By nikon133 on 3/17/2013 10:55:31 PM , Rating: 5
Personally, I'd rather stay with 30 - 40 million consoles a year than going for questionable share of Android's mobile market while being completely out of Apple's and Windows phone/Windows Pro tablet shares. Considering that only company that moves real volumes in Android market, Samsung, prefers to stick with their own hardware, and Nvidia is fighting Qualcomm, TI, - even Intel is pushing their X86 on Android - it doesn't really look like Nvidia has it set in stone on mobile market either.

Even on PC market, considering that majority of units are shipped with integrated Intel GPUs, and big chunk of dedicated solutions are based on entry level (and dirt cheap) Nvidia and AMD solutions... that console market might be healthiest source of income than anything else either Nvidia or AMD have right now.

Yes mobile market is and will grow even further compared to console market, but like I said - there are no guarantees that Nvidia will be overly successful there, nor that fierce competition with other players will let them make as much money there as they could, otherwise.

At the end of the day, Nvidia only does what seems to be common practice nowadays - trying to underestimate competitor's success by downplaying its importance. Not unlike what Apple and HTC are trying to do about Samsung Galaxy S4.

Damage control, nothing else.

RE: Nvidia didn't have a chance...
By FlyTexas on 3/18/2013 2:39:15 AM , Rating: 2
nVidia's biggest problem is the lack of a x86 CPU to pair with their GPUs.
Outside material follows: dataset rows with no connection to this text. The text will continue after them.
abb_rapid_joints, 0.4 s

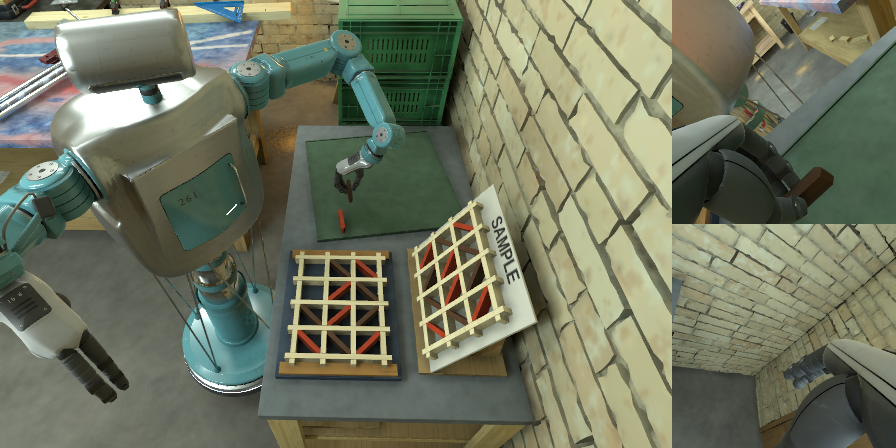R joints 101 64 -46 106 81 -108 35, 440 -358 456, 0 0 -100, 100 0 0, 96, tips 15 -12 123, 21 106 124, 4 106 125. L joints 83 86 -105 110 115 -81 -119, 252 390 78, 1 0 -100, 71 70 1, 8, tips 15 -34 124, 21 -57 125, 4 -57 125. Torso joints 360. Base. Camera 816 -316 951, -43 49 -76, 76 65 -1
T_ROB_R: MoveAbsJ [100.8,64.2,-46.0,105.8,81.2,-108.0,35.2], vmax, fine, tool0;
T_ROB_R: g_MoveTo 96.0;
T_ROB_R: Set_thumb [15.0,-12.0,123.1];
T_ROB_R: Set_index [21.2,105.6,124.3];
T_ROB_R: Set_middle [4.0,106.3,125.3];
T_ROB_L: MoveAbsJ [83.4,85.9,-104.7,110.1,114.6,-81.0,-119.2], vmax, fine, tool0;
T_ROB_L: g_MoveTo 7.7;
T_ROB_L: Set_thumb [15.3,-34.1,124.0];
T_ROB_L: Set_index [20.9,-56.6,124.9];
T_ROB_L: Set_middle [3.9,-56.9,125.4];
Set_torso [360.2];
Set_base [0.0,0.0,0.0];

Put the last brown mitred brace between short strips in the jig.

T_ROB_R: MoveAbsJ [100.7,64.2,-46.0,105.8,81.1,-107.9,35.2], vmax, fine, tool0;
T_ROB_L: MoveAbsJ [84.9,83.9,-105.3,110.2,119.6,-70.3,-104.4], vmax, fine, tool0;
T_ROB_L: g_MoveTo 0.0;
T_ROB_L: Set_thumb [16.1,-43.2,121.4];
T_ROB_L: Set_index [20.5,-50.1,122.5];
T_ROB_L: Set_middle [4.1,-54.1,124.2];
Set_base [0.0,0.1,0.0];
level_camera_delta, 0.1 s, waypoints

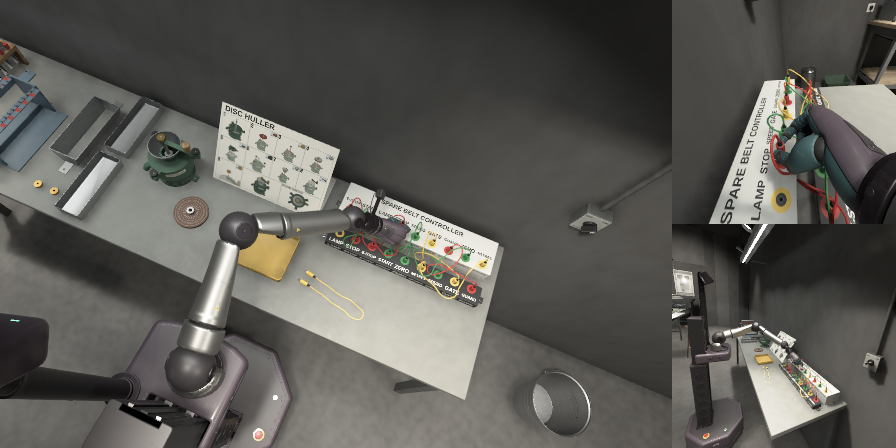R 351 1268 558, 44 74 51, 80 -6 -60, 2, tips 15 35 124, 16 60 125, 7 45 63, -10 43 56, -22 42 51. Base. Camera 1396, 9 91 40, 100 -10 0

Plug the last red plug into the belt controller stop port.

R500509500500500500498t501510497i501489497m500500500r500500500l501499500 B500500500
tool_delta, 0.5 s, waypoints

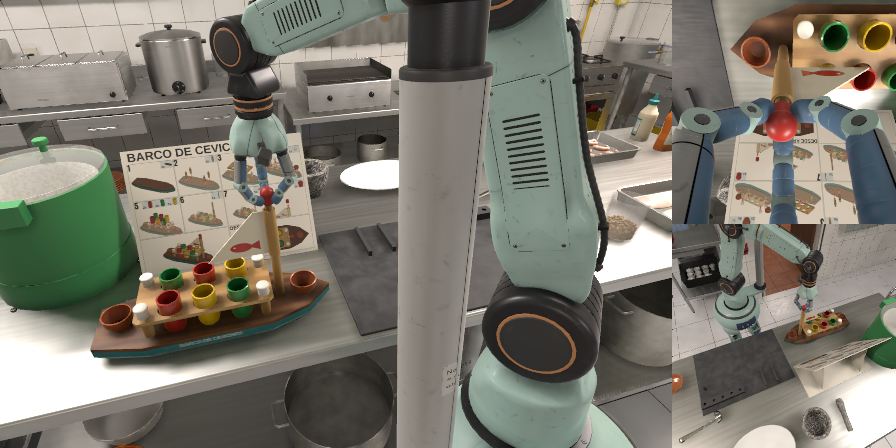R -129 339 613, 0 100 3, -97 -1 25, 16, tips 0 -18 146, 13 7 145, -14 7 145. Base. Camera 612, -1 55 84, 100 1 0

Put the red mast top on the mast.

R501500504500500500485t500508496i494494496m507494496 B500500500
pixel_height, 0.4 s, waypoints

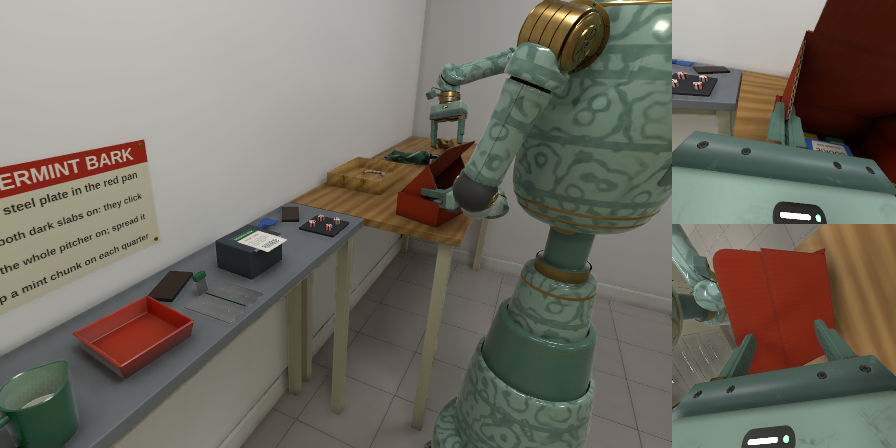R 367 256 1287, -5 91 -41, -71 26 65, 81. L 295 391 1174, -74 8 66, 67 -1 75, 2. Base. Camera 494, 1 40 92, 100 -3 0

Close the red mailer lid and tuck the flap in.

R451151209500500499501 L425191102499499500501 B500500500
So they are going in another direction trying to get away from Intel as much as they can.

Is there a future in add-on desktop graphics cards? Probably not, give a few more years and the built in GPUs on Intel CPUs will become "good enough" for most people.

Hard cord people will want add-on cards, but their numbers will shrink as Intel's GPUs improve.

Quite frankly, I'm shocked that Intel hasn't purchased nVidia, it made perfect sense after AMD bought ATI.

By FITCamaro on 3/18/2013 8:41:21 AM , Rating: 2
Intel and AMDs integrated GPUs have been "good enough" for average people for years.

The discrete market has always been for hard core gamers and Intel is no where close to being "good enough" for them. Sure Ivy Bridge can play older games at decent resolutions and newer games at 720p with low/mid details. But that isn't going to take away sales from those who would have bought a dedicated GPU to start with.

RE: Nvidia didn't have a chance...
By Bateluer on 3/19/2013 11:32:46 PM , Rating: 2
If you're wanting to play games at anything higher than minimum details settings, you're going to get a PCIe card. Even the HD4600 in the Haswell i7 4770K doesn't deliver playable frame rates in yesterday's games. Not exactly future proof there.